Lo único que tenía era un permiso de trabajo temporal gracias a DACA —el programa de Acción Diferida para los Llegados en la Infancia—, que protege de la deportación a algunos inmigrantes que llegaron al país siendo niños. Recientemente, Trump expresó su voluntad de colaborar con los demócratas para ayudar a los beneficiarios de DACA a permanecer en el país como “una cuestión de corazón”, pero también había apuntado a la cancelación de DACA durante su primer mandato, y sus aliados seguían desafiando al programa con una demanda pendiente que parecía destinada a la Corte Suprema. Jennifer no sabía qué creer ni en quién confiar, así que había empezado a pasar las tardes en una página de Facebook para beneficiarios de DACA, intentando recabar ideas sobre qué hacer a continuación.

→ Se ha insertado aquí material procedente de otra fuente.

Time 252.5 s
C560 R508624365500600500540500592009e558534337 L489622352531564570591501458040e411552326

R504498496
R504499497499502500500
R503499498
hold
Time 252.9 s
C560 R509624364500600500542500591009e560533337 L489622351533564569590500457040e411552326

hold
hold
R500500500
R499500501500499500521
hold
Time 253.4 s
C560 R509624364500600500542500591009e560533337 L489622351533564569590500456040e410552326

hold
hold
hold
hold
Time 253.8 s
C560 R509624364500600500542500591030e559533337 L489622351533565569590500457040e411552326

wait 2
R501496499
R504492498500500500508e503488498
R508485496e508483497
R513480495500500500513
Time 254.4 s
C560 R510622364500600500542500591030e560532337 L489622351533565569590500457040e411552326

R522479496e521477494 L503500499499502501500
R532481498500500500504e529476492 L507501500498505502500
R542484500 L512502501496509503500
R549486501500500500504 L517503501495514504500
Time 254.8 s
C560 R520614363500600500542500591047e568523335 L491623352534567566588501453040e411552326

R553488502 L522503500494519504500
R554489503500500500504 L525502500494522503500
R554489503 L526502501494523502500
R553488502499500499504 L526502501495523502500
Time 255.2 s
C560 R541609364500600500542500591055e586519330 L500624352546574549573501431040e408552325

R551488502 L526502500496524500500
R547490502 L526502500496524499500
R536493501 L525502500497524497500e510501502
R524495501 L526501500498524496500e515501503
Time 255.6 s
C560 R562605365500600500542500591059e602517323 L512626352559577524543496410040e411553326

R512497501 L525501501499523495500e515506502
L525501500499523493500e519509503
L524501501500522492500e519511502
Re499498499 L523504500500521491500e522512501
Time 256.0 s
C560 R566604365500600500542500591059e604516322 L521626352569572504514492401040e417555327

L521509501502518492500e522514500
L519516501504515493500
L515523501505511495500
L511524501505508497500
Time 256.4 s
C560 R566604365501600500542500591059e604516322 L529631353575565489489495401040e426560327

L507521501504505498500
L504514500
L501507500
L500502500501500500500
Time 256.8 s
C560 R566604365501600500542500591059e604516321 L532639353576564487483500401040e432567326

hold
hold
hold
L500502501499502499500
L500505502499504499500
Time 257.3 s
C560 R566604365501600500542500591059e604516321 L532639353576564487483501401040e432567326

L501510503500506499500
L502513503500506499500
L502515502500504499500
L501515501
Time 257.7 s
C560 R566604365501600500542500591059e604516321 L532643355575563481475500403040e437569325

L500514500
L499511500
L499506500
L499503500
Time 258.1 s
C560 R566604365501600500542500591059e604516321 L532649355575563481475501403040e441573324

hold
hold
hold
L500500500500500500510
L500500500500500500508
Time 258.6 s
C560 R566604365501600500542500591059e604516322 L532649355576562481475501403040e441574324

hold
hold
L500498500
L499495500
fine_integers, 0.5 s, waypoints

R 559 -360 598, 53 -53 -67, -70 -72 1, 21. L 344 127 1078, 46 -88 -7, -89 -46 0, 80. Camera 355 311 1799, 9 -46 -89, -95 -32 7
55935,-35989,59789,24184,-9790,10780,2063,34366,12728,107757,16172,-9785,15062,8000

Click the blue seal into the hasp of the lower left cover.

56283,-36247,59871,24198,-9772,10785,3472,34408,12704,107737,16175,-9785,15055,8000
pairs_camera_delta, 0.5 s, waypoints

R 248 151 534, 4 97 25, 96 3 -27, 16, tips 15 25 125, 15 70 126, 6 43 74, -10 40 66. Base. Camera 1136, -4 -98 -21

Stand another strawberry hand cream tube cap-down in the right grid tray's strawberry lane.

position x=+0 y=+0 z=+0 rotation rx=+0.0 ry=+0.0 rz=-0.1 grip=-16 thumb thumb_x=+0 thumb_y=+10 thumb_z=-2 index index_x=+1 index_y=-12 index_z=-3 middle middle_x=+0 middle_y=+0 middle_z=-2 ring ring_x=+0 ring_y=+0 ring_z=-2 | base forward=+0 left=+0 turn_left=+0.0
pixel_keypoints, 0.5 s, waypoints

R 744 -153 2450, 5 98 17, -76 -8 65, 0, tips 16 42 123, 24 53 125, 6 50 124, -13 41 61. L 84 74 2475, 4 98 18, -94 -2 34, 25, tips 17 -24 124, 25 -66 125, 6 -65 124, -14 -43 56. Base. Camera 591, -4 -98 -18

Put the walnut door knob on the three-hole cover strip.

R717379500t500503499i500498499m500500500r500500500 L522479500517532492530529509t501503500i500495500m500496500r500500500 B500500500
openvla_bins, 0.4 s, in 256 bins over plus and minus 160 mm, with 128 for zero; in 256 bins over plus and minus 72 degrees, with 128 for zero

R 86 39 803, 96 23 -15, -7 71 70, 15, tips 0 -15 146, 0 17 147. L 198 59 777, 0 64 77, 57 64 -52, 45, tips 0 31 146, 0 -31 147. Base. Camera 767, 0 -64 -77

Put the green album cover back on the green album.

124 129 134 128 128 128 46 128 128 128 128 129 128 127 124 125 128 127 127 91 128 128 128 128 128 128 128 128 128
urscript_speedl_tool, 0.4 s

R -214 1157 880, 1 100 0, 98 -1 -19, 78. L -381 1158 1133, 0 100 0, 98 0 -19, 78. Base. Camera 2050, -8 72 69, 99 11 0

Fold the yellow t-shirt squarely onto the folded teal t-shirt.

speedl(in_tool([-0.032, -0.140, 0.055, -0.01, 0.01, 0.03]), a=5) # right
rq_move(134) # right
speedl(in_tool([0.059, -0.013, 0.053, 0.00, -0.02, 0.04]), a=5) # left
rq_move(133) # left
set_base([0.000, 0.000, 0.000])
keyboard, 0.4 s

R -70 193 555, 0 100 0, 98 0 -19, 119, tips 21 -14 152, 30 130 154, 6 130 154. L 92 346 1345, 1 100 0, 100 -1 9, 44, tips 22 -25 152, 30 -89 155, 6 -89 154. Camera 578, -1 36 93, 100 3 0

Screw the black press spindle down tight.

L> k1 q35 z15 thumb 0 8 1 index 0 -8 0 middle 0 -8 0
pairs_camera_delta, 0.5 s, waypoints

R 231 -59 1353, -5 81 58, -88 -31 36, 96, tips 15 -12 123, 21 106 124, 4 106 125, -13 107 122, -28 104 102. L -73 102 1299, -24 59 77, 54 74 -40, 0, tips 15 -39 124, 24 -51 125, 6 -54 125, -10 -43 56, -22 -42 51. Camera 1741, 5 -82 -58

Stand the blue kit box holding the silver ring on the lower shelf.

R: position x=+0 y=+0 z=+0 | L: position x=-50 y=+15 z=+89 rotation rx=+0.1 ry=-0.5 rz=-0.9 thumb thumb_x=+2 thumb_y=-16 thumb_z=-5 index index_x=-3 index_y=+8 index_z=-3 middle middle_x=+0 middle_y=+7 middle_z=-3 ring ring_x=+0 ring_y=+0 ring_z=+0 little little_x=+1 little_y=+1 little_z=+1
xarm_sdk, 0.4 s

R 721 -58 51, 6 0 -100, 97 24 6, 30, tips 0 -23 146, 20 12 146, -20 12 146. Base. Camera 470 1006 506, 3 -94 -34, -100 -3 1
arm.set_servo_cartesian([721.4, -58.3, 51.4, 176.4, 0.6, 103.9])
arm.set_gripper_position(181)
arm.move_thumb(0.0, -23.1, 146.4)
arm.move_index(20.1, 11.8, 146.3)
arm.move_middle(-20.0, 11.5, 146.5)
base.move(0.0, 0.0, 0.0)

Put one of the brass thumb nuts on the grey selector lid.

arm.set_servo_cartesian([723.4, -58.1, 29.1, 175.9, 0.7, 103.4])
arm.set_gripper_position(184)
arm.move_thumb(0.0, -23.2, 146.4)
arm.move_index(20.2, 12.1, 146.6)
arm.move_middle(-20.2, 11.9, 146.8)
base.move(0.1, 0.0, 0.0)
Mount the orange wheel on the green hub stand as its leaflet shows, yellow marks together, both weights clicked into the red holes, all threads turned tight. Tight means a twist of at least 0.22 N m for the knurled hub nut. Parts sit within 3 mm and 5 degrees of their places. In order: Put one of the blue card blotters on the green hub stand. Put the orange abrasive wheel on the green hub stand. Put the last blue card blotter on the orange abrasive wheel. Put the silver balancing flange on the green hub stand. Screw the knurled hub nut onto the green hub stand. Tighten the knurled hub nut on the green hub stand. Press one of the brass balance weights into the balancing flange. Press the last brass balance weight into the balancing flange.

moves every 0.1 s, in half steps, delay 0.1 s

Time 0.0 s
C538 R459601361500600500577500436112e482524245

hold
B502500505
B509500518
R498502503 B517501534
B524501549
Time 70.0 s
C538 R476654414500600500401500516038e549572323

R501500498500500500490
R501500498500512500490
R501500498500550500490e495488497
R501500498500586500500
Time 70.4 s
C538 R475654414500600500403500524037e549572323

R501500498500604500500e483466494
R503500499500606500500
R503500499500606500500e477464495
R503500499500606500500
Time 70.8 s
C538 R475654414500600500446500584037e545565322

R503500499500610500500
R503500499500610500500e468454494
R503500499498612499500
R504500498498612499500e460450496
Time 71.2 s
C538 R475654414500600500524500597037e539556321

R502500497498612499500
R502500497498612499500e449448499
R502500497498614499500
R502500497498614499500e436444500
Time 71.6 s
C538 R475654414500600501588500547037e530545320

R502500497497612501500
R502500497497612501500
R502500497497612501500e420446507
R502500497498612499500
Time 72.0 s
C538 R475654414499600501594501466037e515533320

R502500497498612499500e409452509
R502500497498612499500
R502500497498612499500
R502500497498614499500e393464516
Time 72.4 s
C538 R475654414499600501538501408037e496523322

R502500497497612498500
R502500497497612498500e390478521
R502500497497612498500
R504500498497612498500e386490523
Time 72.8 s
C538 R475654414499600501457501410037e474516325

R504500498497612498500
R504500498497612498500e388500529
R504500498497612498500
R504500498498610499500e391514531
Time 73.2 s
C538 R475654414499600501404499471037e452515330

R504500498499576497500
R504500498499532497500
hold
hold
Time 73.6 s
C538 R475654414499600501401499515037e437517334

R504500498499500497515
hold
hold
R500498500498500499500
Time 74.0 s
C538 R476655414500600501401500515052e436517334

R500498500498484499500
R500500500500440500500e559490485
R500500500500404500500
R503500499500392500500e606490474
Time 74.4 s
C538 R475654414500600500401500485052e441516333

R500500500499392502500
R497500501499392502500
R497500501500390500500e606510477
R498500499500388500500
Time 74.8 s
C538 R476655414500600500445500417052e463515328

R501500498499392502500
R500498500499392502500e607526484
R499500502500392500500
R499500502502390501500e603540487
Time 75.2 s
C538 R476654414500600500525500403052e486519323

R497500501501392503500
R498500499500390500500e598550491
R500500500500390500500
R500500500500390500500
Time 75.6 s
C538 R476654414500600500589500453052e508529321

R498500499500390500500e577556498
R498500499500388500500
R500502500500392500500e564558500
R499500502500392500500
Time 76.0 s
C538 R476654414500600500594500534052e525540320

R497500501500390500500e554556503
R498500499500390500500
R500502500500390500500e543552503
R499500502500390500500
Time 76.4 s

“Algunas personas están cortando todo tipo de comunicación y escondiéndose”, le dijo a Jaime una noche, mientras navegaba en línea después de que sus cuatro hijos estuvieran en la cama. “¿Deberíamos hacer lo mismo?”.
“¿Cómo?”, preguntó Jaime. “Estoy registrado gracias a DACA. Conocen nuestra dirección. Saben dónde trabajo. Si quieren empezar a atrapar gente, soy el más fácil de atrapar”.
“Podrías perder tu permiso de trabajo”, dijo. “Deberíamos ahorrar, pedir ayuda, prepararnos para la pobreza”.
Él se rió y mantuvo los ojos fijos en el televisor. Acababan de comprar una batería de coche de 120 dólares a plazos, repartiendo los pagos en cuatro meses. “Podemos soportar vivir en quiebra”, dijo. “Somos buenos haciéndolo”.
“Esto no es una broma”, dijo ella. “¿Por qué soy yo quien hace todo el trabajo?”.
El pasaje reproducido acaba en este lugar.